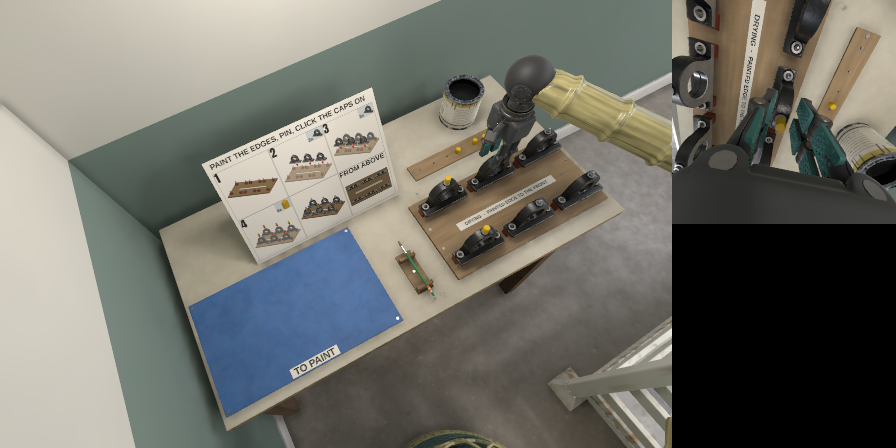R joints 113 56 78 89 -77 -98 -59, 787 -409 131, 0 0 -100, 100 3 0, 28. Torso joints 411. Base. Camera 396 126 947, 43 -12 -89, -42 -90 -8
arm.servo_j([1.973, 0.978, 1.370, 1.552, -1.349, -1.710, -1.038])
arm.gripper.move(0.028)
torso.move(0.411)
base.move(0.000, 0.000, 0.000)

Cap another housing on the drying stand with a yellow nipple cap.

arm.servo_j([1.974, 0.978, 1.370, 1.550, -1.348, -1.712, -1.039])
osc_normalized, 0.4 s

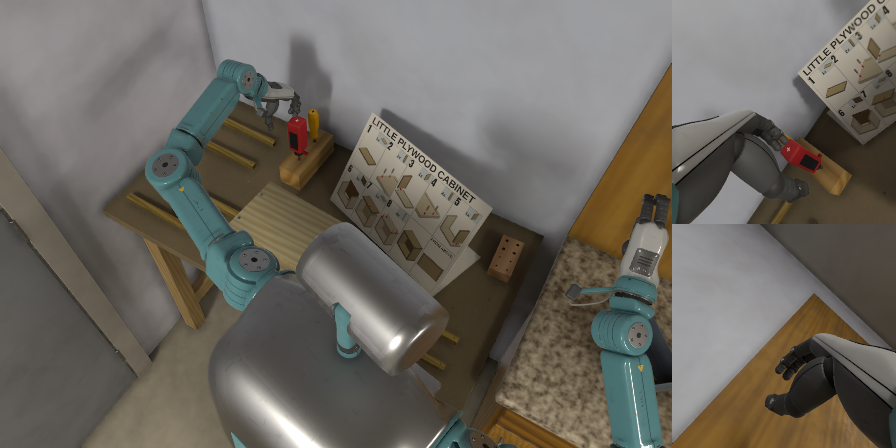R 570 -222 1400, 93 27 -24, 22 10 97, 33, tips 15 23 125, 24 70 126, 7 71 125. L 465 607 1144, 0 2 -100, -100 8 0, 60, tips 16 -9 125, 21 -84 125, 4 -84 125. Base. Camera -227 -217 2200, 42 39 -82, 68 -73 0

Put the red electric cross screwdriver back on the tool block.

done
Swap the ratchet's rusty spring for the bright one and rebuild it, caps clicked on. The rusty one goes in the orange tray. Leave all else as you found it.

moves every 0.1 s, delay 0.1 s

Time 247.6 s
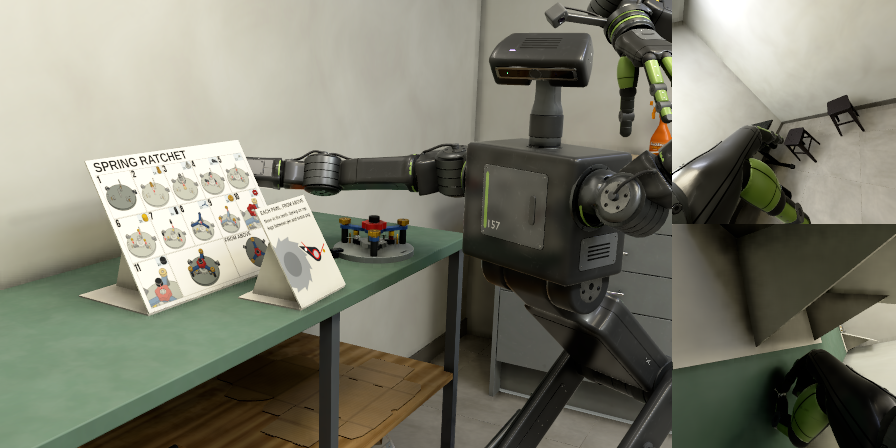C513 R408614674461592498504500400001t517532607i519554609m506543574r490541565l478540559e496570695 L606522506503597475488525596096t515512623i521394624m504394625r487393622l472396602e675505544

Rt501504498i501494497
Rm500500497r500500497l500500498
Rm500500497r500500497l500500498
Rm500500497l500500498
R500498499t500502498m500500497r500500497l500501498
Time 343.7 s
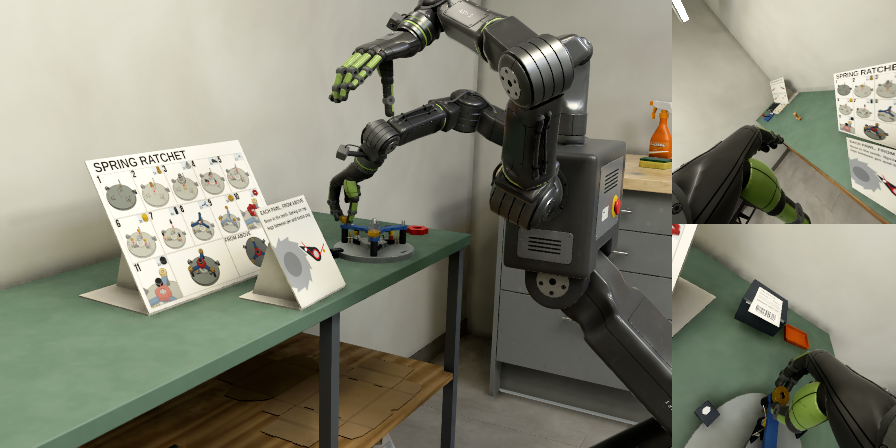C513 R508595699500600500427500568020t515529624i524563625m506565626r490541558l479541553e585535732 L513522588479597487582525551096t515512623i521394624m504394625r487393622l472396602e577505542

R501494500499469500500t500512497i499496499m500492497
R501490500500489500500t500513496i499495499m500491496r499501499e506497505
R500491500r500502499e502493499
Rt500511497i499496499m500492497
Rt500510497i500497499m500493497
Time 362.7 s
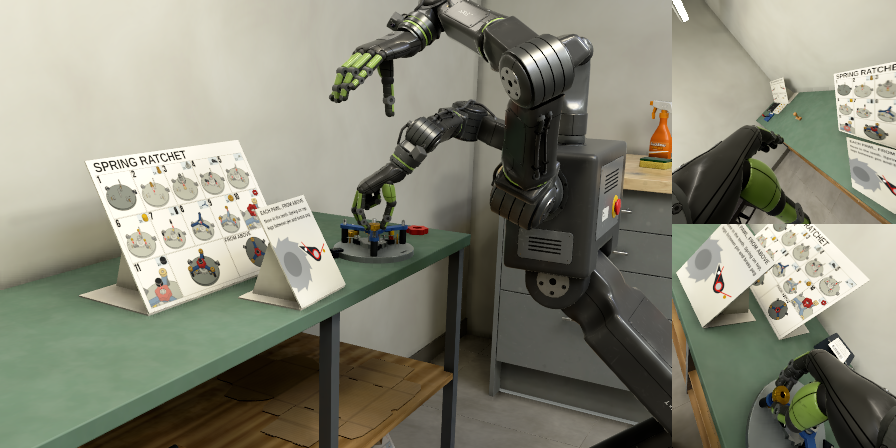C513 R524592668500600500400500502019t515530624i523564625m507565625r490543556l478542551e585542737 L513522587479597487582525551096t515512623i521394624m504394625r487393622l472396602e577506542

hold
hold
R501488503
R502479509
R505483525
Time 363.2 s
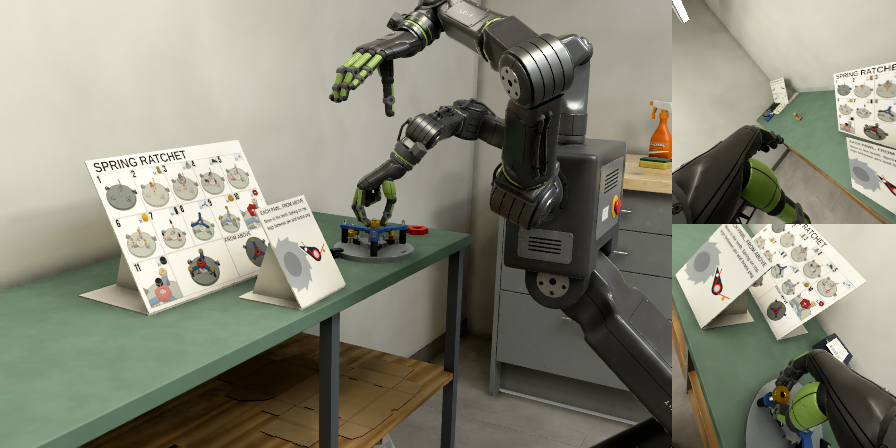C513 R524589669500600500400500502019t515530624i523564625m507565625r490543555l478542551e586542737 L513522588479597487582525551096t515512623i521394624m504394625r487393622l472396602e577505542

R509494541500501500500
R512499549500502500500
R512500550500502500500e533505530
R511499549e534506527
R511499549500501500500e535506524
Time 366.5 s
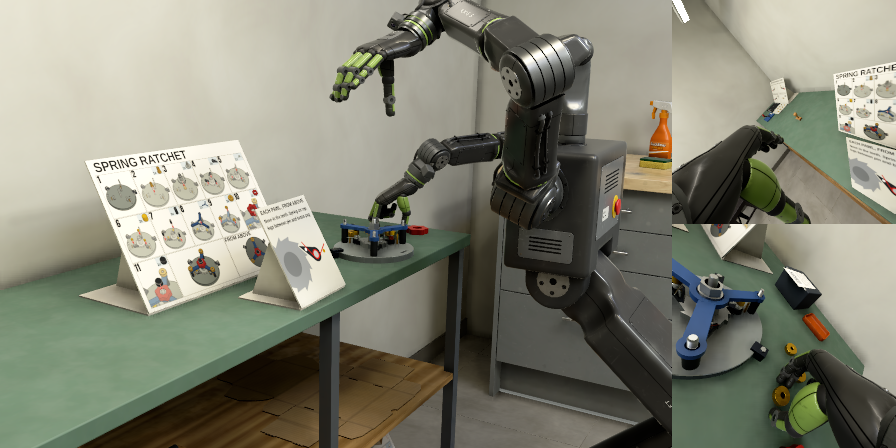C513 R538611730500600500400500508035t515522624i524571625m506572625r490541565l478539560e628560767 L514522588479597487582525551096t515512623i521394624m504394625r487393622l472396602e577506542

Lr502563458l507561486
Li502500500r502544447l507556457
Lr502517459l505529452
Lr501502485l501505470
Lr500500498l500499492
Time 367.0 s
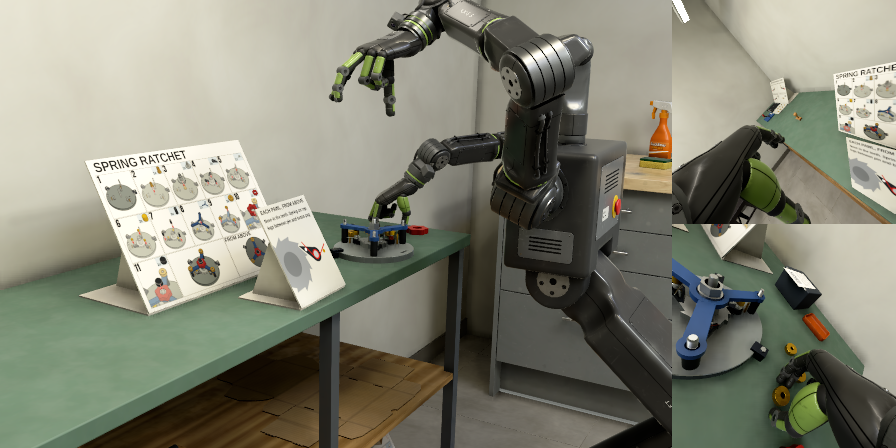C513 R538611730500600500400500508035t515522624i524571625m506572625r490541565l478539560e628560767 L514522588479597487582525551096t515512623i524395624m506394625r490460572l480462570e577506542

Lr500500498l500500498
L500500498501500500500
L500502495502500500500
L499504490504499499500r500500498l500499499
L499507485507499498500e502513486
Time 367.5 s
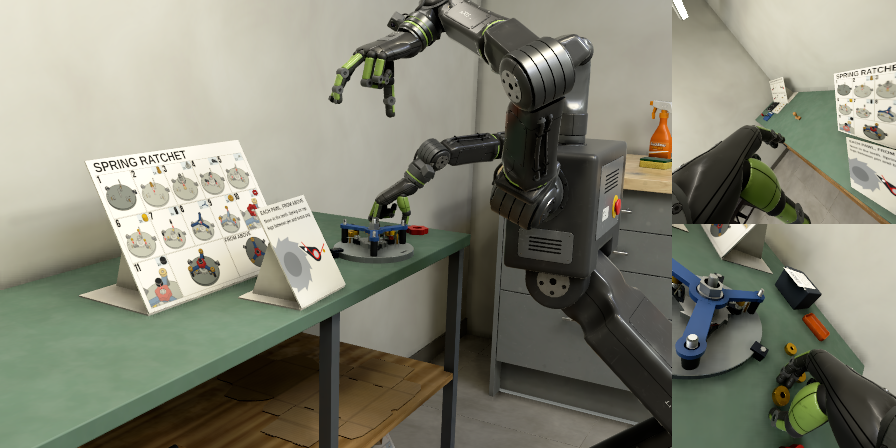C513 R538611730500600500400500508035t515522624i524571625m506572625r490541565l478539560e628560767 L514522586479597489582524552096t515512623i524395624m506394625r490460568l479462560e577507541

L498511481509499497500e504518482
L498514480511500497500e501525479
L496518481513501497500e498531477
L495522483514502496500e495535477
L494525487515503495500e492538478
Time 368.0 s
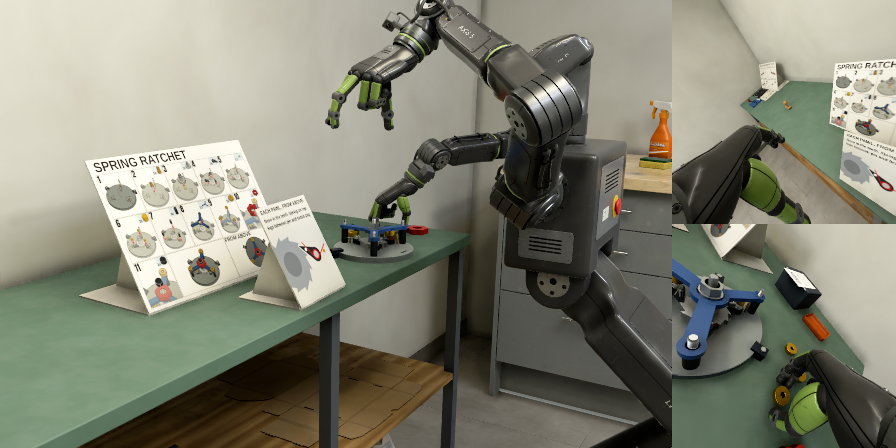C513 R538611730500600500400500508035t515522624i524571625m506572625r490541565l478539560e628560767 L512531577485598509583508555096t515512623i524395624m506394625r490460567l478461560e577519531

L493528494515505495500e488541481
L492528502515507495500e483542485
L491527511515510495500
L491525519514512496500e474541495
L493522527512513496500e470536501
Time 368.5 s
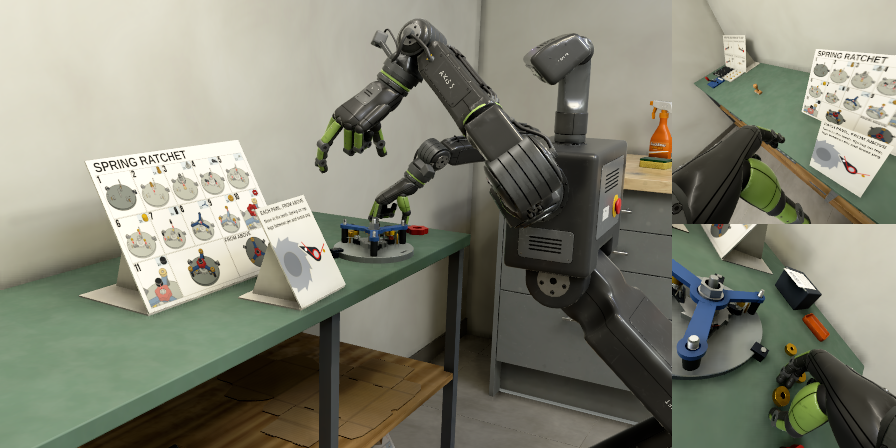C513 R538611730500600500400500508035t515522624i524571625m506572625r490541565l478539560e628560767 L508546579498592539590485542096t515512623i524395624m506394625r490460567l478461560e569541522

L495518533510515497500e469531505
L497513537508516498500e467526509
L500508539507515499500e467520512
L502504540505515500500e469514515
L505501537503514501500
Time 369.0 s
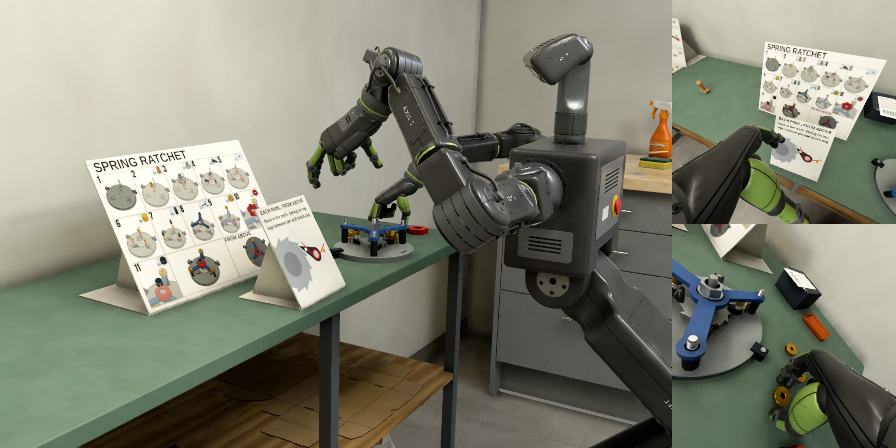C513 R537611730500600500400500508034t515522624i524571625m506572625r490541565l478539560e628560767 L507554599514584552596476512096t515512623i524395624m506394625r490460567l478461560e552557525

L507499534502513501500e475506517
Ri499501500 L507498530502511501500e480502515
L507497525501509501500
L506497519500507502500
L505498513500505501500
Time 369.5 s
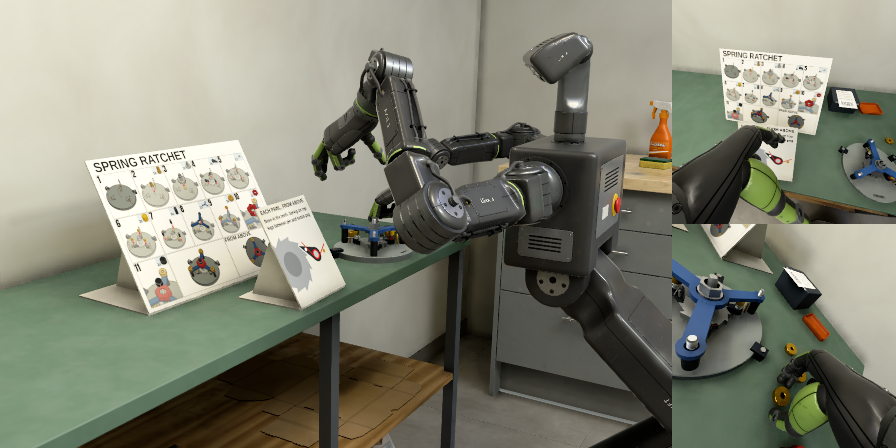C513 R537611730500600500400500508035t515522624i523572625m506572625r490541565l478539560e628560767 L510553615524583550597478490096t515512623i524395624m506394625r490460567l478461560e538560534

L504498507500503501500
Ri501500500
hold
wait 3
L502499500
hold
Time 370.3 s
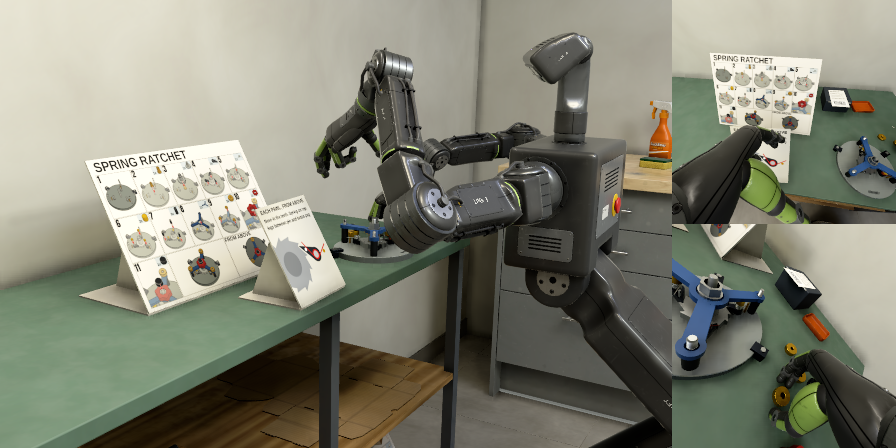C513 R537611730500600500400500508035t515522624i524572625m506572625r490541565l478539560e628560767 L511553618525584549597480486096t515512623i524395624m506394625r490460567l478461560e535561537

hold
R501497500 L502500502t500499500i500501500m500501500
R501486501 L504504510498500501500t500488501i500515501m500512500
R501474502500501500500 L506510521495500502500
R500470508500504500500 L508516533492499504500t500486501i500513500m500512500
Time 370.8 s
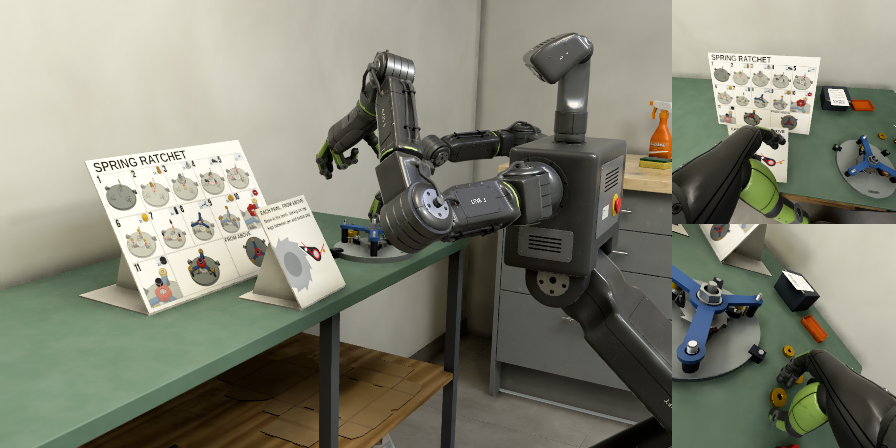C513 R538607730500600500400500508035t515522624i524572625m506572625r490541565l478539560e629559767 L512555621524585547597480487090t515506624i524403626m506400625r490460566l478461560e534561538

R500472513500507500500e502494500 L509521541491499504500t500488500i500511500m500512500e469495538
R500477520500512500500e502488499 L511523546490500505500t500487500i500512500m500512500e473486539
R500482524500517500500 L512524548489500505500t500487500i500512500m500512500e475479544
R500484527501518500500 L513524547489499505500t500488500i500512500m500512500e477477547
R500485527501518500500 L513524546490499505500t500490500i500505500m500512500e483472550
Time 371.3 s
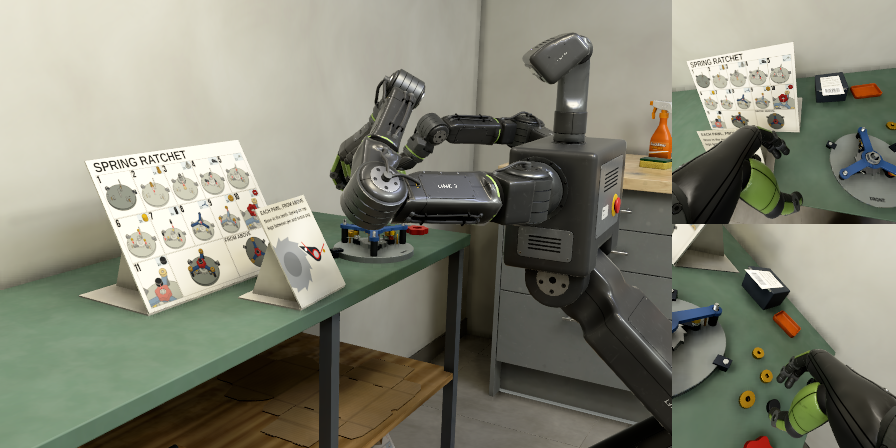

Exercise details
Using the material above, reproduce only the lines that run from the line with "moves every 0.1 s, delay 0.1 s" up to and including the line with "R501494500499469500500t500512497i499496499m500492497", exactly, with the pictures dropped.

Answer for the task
moves every 0.1 s, delay 0.1 s

Time 247.6 s
C513 R408614674461592498504500400001t517532607i519554609m506543574r490541565l478540559e496570695 L606522506503597475488525596096t515512623i521394624m504394625r487393622l472396602e675505544

Rt501504498i501494497
Rm500500497r500500497l500500498
Rm500500497r500500497l500500498
Rm500500497l500500498
R500498499t500502498m500500497r500500497l500501498
Time 343.7 s
C513 R508595699500600500427500568020t515529624i524563625m506565626r490541558l479541553e585535732 L513522588479597487582525551096t515512623i521394624m504394625r487393622l472396602e577505542

R501494500499469500500t500512497i499496499m500492497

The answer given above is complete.